Reduction Mechanisms
Reduction of carbonyl compounds involves hydride transfer from reducing agents. The mechanism varies depending on the substrate and reagent.
LiAlH4: Reduces carboxylic acids, esters, and alkyl halides.
NaBH4: Reduces aldehydes and ketones.
Organometallic Reagents in Synthesis
Formation and Properties of Organometallic Reagents
Organometallic reagents such as Grignard reagents (RMgX) and alkyl lithium compounds (RLi) are essential for carbon-carbon bond formation.
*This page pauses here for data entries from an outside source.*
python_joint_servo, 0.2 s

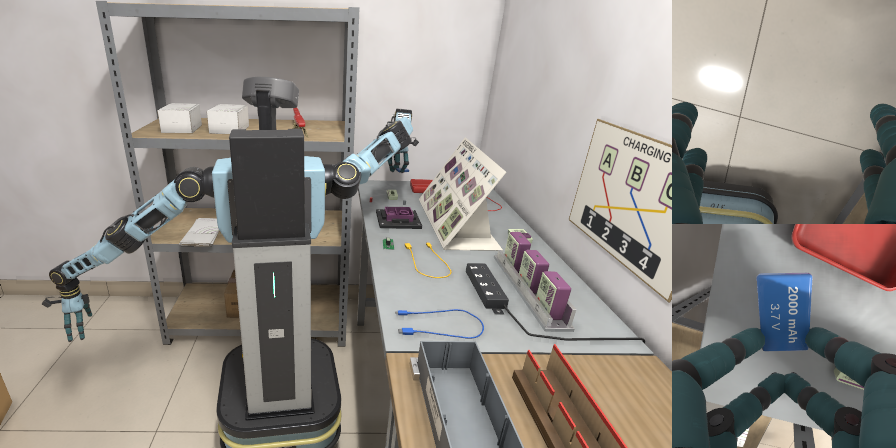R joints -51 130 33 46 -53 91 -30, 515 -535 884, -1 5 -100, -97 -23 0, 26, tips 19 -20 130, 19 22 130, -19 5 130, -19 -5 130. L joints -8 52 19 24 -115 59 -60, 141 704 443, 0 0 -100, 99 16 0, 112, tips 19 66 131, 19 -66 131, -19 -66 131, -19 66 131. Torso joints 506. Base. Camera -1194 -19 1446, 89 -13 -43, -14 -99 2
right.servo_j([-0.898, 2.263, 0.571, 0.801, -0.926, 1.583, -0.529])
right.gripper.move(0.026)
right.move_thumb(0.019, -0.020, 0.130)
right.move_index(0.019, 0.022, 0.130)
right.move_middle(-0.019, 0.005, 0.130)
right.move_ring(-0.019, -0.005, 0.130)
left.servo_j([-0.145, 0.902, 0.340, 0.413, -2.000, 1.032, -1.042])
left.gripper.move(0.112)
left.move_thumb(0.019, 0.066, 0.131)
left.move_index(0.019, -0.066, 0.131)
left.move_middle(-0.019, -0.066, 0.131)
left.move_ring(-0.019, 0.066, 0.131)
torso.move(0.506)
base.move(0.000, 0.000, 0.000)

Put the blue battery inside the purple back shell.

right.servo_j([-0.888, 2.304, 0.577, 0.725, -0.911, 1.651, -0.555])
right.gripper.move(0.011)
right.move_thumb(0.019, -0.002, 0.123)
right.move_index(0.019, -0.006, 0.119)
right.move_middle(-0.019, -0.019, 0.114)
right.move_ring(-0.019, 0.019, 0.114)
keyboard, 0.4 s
They are strong bases and nucleophiles, reacting violently with acidic hydrogens.
Grignard Reagents: Formed by reacting alkyl halides with magnesium in ether solvents.
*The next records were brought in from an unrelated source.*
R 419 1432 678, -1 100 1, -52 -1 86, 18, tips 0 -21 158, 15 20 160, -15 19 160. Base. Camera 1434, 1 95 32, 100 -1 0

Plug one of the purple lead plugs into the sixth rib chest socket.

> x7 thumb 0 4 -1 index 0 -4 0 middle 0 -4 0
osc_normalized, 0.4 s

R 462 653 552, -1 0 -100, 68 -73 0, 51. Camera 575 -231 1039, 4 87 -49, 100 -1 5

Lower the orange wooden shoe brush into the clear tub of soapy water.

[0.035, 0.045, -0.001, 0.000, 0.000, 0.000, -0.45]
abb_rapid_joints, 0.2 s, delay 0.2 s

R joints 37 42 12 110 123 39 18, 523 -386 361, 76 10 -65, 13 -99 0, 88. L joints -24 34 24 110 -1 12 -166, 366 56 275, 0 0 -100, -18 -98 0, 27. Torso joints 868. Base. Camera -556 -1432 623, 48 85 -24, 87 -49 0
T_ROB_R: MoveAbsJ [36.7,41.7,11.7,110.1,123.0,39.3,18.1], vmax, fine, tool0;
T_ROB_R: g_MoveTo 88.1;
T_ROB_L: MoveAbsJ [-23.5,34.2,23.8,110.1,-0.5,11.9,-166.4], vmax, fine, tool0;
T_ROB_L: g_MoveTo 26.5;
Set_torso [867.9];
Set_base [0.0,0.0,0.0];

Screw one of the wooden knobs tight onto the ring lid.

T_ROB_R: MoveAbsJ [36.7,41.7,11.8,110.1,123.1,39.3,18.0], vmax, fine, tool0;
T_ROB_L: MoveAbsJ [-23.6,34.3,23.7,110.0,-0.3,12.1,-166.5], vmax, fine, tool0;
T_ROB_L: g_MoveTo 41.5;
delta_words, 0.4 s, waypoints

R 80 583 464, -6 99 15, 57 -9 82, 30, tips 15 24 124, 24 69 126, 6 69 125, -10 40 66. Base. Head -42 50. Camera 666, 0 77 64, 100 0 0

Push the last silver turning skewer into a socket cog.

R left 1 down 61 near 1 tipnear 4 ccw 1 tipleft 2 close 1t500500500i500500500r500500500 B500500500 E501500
Alkyl Lithium Reagents: More reactive and pyrophoric than Grignard reagents.
Mechanism of Grignard Addition to Carbonyls
Grignard reagents add to carbonyl compounds, forming alcohols after hydrolysis. The mechanism involves nucleophilic attack on the carbonyl carbon, followed by protonation.

Regiochemistry of Epoxide Attack
Grignard reagents can also open epoxide rings, with regiochemistry determined by the base-catalyzed mechanism.
Alcohol Synthesis from Esters
Esters can be converted to alcohols using excess Grignard reagent, resulting in tertiary alcohols similar to those formed from ketones.

Summary Tables
Oxidation and Reduction Summary
Alcohol Type | Oxidation Product | Reduction Product |
|---|---|---|
Primary | Aldehyde → Carboxylic Acid | Alcohol |
Secondary | Ketone | Alcohol |
Tertiary | No Reaction | Alcohol |
Organometallic Addition Summary
Reagent | Target | Product |
|---|---|---|
Grignard (RMgX) | Aldehyde | Secondary Alcohol |
Grignard (RMgX) | Ketone | Tertiary Alcohol |
Grignard (RMgX) | Ester | Tertiary Alcohol |
Alkyl Lithium (RLi) | Carbonyl | Alcohol |
Applications and Synthesis Planning
Retrosynthetic Analysis
Retrosynthetic analysis is used to plan multistep syntheses, breaking down target molecules into simpler precursors. Organometallic reagents are key tools for constructing complex alcohols and carbonyl derivatives.
Example: Synthesis of tertiary alcohols from esters using Grignard reagents.
Protecting Groups
Alcohols may need to be protected during synthesis to prevent unwanted reactions. Common protecting groups include silyl ethers and acetals.
Key Point: Protection and deprotection steps are crucial for successful multistep syntheses.
Conclusion
Understanding the mechanisms and applications of oxidation, reduction, and organometallic chemistry is essential for mastering organic synthesis. These reactions enable the transformation of simple molecules into complex structures, forming the foundation of modern organic chemistry.